Review
It stood to reason that if anyone was going to figure out how to effectively convert standard 35mm to 3D, it would be James Cameron.
Cameron, whose Avatar is singlehandedly responsible for creating the current 3D frenzy, has spent more than a year and $18M to go back 15 years and transfer his 1997 blockbuster TITANIC to 3 dimensions. The result is, in many ways, a smashing success–certainly the best-looking transfer we’ve seen so far.
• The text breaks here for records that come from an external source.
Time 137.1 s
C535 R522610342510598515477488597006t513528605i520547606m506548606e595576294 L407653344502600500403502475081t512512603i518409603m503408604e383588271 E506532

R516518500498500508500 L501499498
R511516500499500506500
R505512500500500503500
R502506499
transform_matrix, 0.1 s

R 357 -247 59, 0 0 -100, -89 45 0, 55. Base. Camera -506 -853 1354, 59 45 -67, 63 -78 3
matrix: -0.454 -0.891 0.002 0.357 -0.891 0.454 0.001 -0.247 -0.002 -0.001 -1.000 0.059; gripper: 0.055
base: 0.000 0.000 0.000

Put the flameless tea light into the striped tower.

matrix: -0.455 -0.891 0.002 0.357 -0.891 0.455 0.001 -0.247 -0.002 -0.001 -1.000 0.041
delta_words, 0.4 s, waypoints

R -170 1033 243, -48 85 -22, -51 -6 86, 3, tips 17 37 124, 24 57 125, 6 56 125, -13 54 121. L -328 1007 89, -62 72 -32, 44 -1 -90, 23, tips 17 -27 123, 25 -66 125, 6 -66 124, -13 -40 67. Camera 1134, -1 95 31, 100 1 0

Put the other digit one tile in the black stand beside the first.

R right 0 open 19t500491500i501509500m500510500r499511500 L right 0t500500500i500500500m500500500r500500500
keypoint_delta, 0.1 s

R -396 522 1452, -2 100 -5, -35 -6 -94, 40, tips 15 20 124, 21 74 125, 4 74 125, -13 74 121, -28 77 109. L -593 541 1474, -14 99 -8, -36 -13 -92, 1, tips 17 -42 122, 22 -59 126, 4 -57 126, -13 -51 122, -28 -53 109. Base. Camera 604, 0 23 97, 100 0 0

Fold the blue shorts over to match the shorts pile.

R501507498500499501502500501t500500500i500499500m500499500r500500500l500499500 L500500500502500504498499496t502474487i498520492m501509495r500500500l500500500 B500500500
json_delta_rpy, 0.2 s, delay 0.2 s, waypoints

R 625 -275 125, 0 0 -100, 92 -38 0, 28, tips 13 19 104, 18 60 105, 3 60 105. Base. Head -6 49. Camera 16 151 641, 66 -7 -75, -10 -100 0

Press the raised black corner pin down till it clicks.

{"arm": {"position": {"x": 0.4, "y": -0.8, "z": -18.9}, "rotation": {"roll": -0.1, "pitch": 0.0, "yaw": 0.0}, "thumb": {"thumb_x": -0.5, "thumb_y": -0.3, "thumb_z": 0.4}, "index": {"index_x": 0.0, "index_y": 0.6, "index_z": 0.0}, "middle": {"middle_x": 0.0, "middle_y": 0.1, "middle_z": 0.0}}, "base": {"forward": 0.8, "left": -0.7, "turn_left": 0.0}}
The suppleness and texture of Titanic 3D is remarkable for a film not conceived in that format. Some of the vertiginous shots of Cameron’s camera hurtling through long flooding hallways, or the earlier majestic pans of the stately decks and public rooms of the ship, have an immediacy that adds to their impact. Unlike most transfers, which simply pull a foreground shape in front of an otherwise flat background, Titanic‘s shots place objects in the correct perspective of depth. Cameron also doesn’t push the technology too hard: there are some sequences that are only barely dimensionalized to avoid gimmickiness, and the effects are saved for where they’ll really count.
It must be said that not even Cameron has been able to solve the problem of 3D glasses that inevitably dim the image. It appears that he’s brightened the film frame to compensate for that to some extent, but there are still subtleties to Russell Carpenter’s color palette that are simply lost because they’re faded into darkness. Still, Titanic looks about as good as any conventional movie transferred to 3D is likely to get.
As for the movie itself, 15 years later? It’s quite a sturdy piece of entertainment, with hugely charismatic movie-star performances from Leonardo DiCaprio and Kate Winslet. If Cameron will always be coupled with George Lucas as the 2 most technically innovative commercial filmmakers of their era, Cameron is by far the more gifted–but alas, the 2 do share a tin ear for dialogue. (Billy Zane’s sneering “Something Picasso–he won’t amount to a thing,” is a line Cameron will never live down.) And Cameron’s taste for melodramatic plotting–poor Zane again, stalking Leo with a pistol even as the ship is flipping over–works better in the sci-fi/fantasy genre than in a story rooted in real-life history.
A new look at Titanic also provides a lesson in how far CG has come in 15 years. Some of the digital people in long shots of the ship look as synthetic as they are, and scenes that blend models with CG backdrops don’t ‘always work. It is nice, though, to see massive practical sets used instead of simply relying on CG for all visual effects–there’s still more mass and believable weight to images created that way.
Titanic was never a perfect movie, but it worked. And now, thanks to Cameron’s continued wizardry, it works in 3D.